The brain injury itself may alter brain chemistry enough to cause depression, but there isn’t enough science to fully support a consensus. One recent paper found that the left side of the brain, near the language center, was associated with greater odds of developing depression. Other studies have suggested that stroke may disrupt certain pathways in the brain that predispose you to depression.

Is depression also a risk factor for stroke?
Depression itself isn’t a risk factor, but it can be seen as a predictor of stroke because depression can impact a person’s ability to manage more direct risk factors like diabetes or blood pressure, their motivation to exercise, or generally do the things to keep your brain and heart healthy.

Can medications for depression increase a person’s stroke risk?
Generally speaking, no. There is one class of antidepressants, known as selective serotonin reuptake inhibitors, or SSRIs, that has been associated with an increased risk bleeding in the brain, but recent studies have shown that people who take SSRIs were no more likely to have a stroke due to bleeding in the brain than people not taking an SSRI. The benefits of antidepressants on a person’s mental health and improved quality of life far outweighs any bleeding risks.

If someone is on an antipsychotic medication to treat depression and other mental health issues like anxiety, schizophrenia, or post-traumatic stress disorder, those medications are associated with weight gain, which can cause pre-diabetes or full-blown diabetes. These patients need to be particularly vigilant about managing their cardiovascular health because the medications can make it worse, increasing stroke risk.

What are the health risks of post-stroke depression?
Depression is a leading contributor to poor recovery after stroke. Studies show that depression independently increases the chances of having another stroke or other cardiovascular event. That’s because depression may compromise a person’s ability to take their recommended medications or participate in rehabilitation.

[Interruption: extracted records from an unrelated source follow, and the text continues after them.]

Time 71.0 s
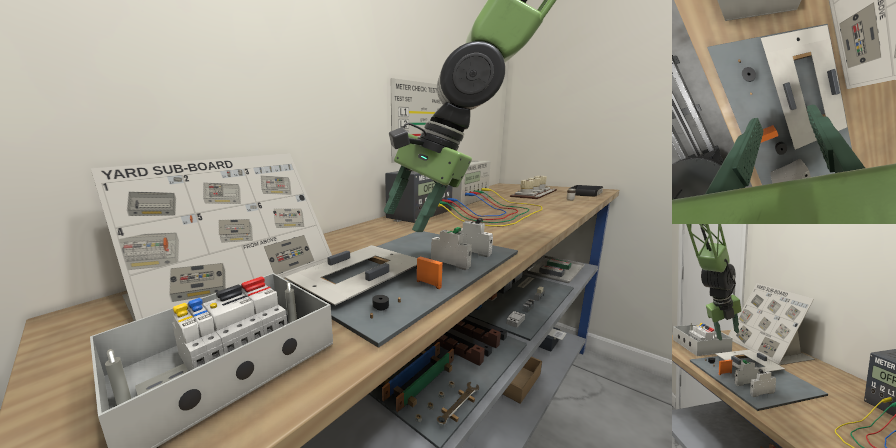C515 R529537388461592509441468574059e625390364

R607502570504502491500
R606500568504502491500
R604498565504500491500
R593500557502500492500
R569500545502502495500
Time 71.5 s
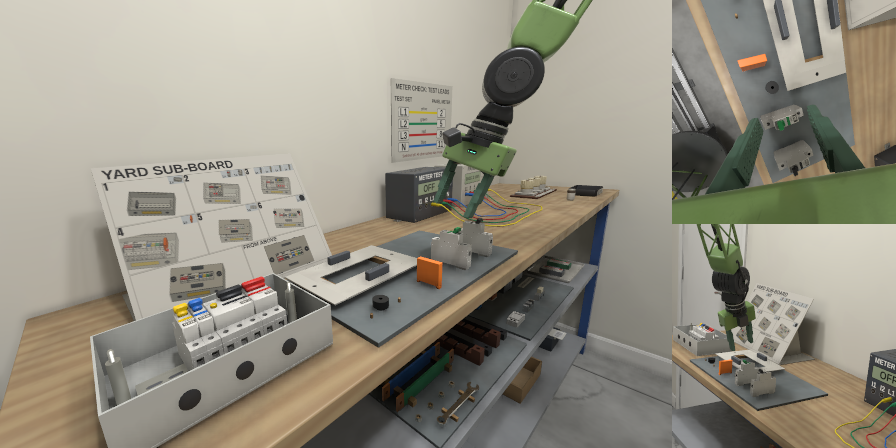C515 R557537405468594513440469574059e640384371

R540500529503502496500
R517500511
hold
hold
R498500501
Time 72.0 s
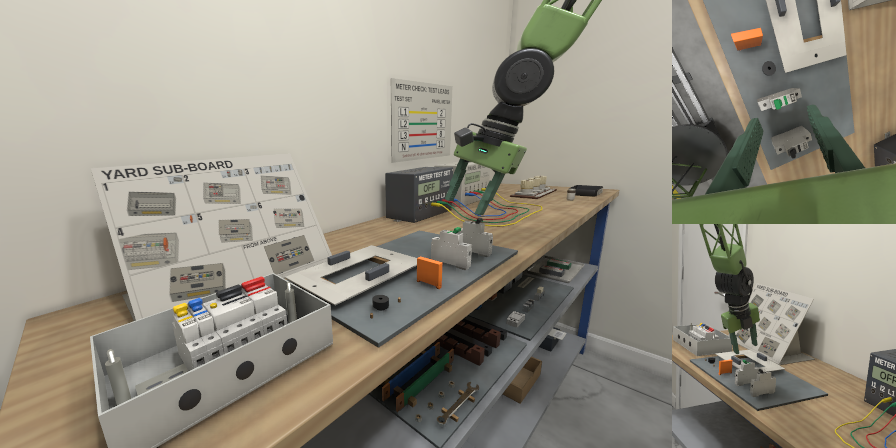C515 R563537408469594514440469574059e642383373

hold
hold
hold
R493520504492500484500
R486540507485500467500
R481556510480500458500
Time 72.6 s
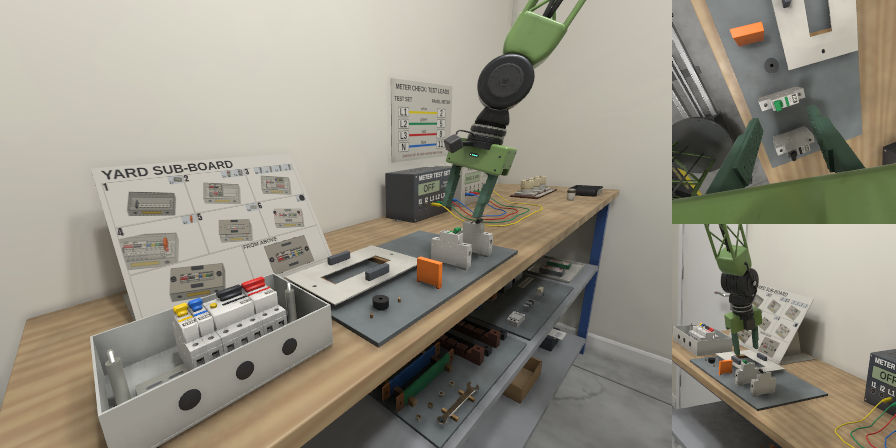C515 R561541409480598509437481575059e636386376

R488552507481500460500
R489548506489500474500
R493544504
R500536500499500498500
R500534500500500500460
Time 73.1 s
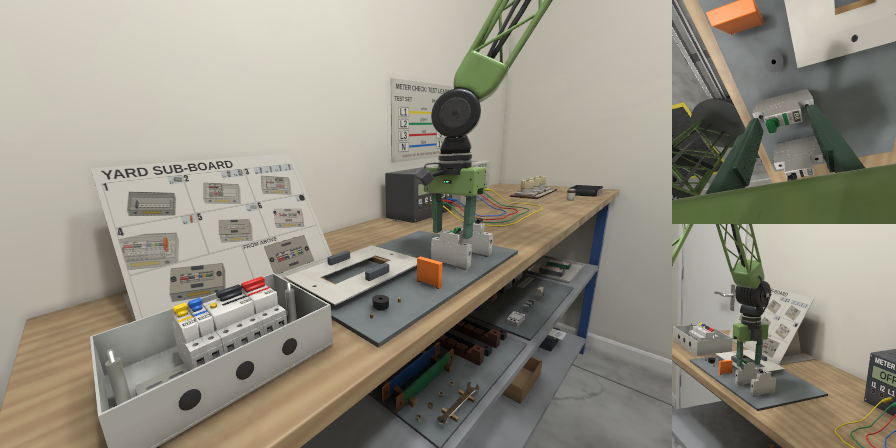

It’s important for patients and families to be aware of post-stroke depression so we can identify and treat it early to best help with recovery. It’s also important for caregivers to have their own support network because caring for a stroke survivor can be an enormous burden, and the stress can impact their mental and physical health.

How is post-stroke depression treated?
There are a lot of tools to treat post-stroke depression. This can include antidepressant medications or cognitive behavioral therapy, which can be very effective.
Once therapy starts, we monitor patients for several months. Typically, patients start to respond to treatment in two to four weeks; treatment response in patients with post-stroke depression is similar to other patients who are being treated for depression.

Family members and caregivers also play a big role in treatment and recovery. First, they can make sure the recovery environment is safe. There might be physical signs of depression, such as self-harm or missing medication, so it’s important to keep track of medication and keep dangerous items locked away.

Loved ones also can be a motivator for the patient. For example, exercise is important for cardiovascular health, but it might be hard for a person with depression to find the energy. Offering to go for a walk together can be the motivation they need to get exercise and get better.

*A version of this article originally appeared in the Columbia University Irving Medical Center newsroom.

Joshua Willey, MD, is an attending neurologist on the stroke service at NewYork-Presbyterian/Columbia University Irving Medical Center and an associate professor of neurology at Columbia University Vagelos College of Physicians and Surgeons. Dr. Willey has an outpatient clinical practice in neurology with a focus on cerebrovascular diseases and stroke and he treats inpatient stroke patients.